Mann-Whitney test for a large sample I'm not a statistician, so pardon me for being naive on this subject.
I'm trying to understand if there's any statistically significant difference in the medians of 2 groups. Here are some of the salient features of my groups:

*

*Each of the groups has Millions of observations

*Each of the groups is not normally distributed

*The observations are continuous

*One of the groups has almost 15x the observations in the other group

*The groups are mostly independent of each other

If the groups were normally distributed, I could have used the T-test to figure this out.
So this leads me to believe that a Mann-Whitney test would be more useful in this case.
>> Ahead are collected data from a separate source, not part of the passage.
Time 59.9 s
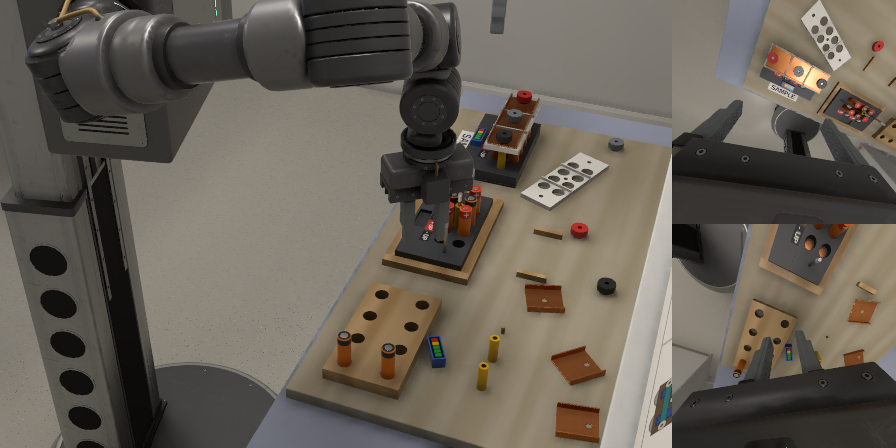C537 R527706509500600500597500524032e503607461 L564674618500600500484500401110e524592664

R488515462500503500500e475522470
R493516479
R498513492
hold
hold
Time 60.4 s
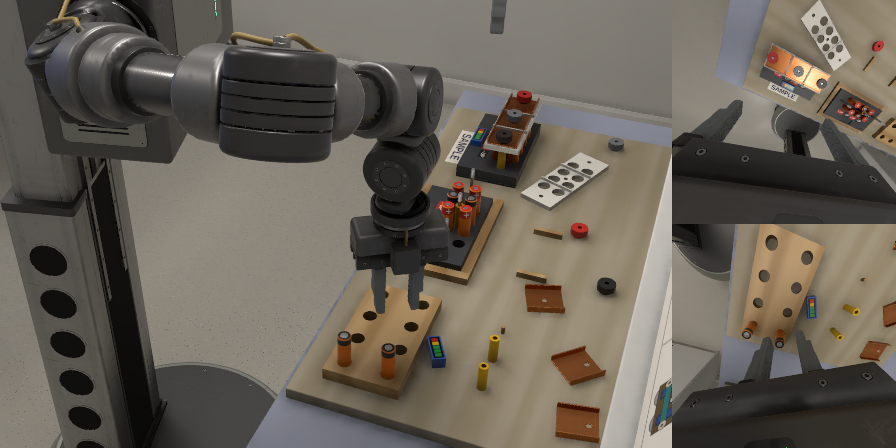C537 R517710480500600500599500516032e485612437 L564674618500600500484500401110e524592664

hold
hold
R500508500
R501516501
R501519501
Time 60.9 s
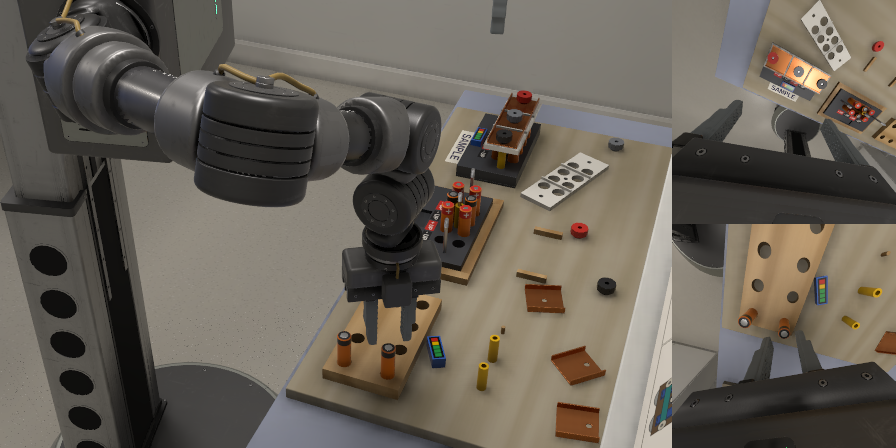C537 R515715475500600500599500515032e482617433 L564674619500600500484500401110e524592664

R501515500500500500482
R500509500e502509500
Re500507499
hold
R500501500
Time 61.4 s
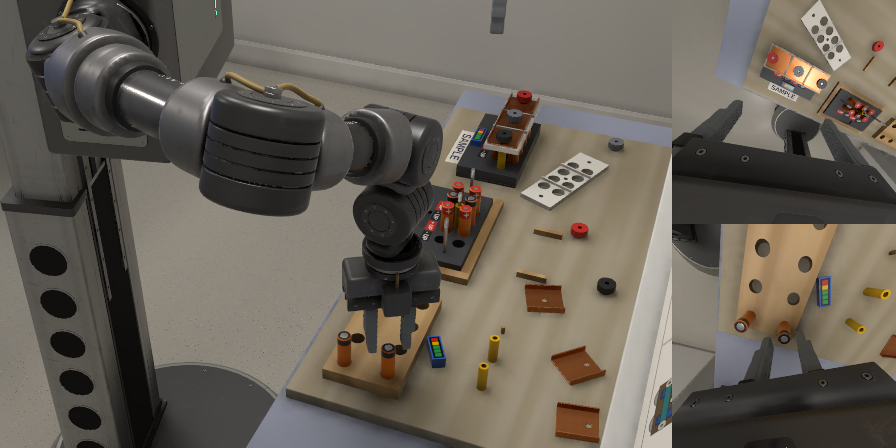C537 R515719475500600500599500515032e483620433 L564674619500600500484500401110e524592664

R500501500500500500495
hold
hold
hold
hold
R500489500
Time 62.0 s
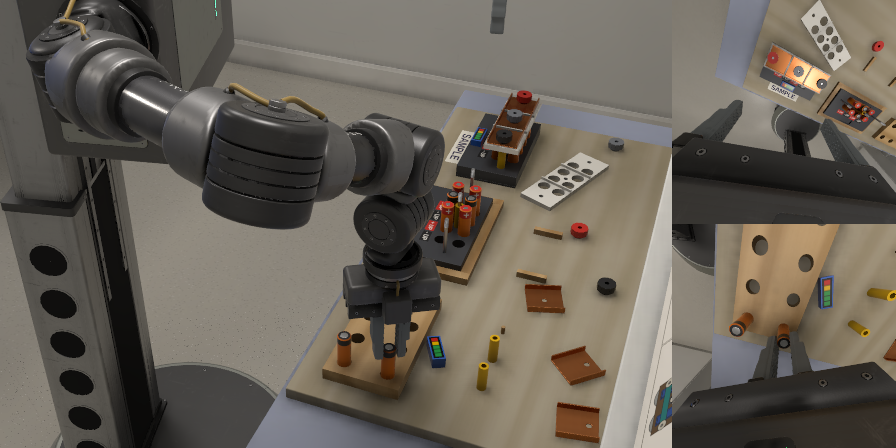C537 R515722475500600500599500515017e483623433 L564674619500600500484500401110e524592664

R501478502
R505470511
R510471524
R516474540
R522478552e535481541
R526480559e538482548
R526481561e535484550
But because I have Millions of observations in both the groups, I'm not sure if the Mann-Whitney test results will hold true. In one of the Stack Overflow posts, I read that Mann-Whitney test does not work well with so many observations.
Should I just take much smaller random samples from my 2 groups and perform the Mann-Whitney test many times and then look at the results?
Or is there a better approach to doing this? Any help would be much appreciated.
 A: First, the MW test is not a test of medians (there are some additional assumptions that make it a test of medians, but those same assumptions would also make it a test of means).
The Central Limit Theorem tells us that we can use normal base inference (e.g. the t-test) when the population is not normal, but the sample size is large enough.  A sample size of millions is probably big enough that the t-test will give a good enough approximation.
If you still want to compare medians, or still don't trust the t-test then you could use a permutation test (the MW test is a special case of a permutation test) or create a bootstrap confidence interval, or just replace the data with their ranks and do a t-test on the ranks (the MW approximation).
The comment above about looking at the meaningful differences is probably more important than the p-value in this case (with millions of data points you can find extremely small differences to be statistically significant).  Confidence intervals on the differences will probably be much more meaningful than p-values at those sizes.